Maggie smiled at her son’s enthusiasm. He had always loved helping her in the flower beds. When he was just a toddler, she would point to the smallest dot of green in the ground and say “Look, Nathan, here it comes,” and then day by day they’d watch the flowers grow and bloom throughout the spring and summer.
Maggie repositioned herself, fighting back tears as she spoke to her son.
“You know, a lot of things are going to be happening over the next few weeks,” she began slowly. “And a lot of it might be confusing to you.”
Nathan was already confused, and his look told her so.

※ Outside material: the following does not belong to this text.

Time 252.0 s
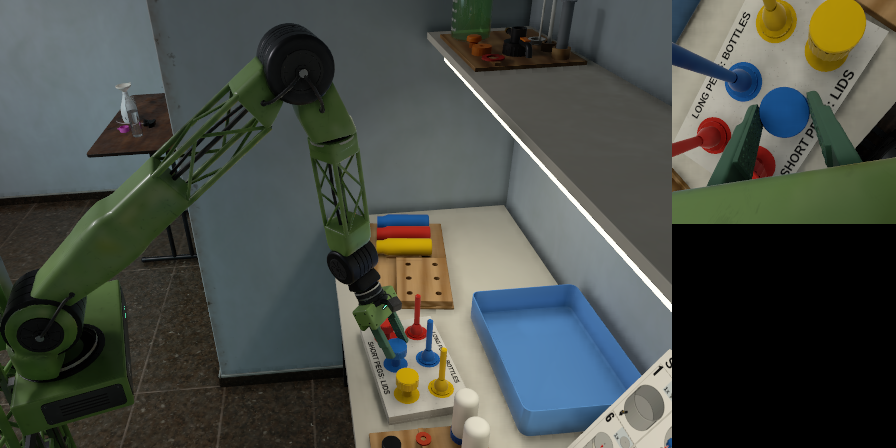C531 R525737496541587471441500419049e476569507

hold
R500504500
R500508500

“Nathan,” she soothed. “One day when you’re older you might want to blame God for making me sick, but I don’t want you to do that.” Nathan frowned, bewildered. Why was his mother talking about being sick? He had always assumed that she would get better because really sick people were the ones who were in the hospital. “I want you to always know that God didn’t make me sick, He helped me through this sickness,” she comforted. “He gave me strength to play with you and Rachel and held me on my really horrible days.”
Nathan put his head down. He didn’t like talking about his mother’s sickness. Maggie struggled to find the right words to say to her eight-year-old son.
“In a little while,” she said slowly, “you may hear grown-ups say things like, ‘Isn’t it a pity? God took her so young.’ But they’re wrong, Nathan. They’re wrong, and I don’t want you to listen to them. When they say things like that, I want you to remember what I’m telling you now. God didn’t take me, He received me.”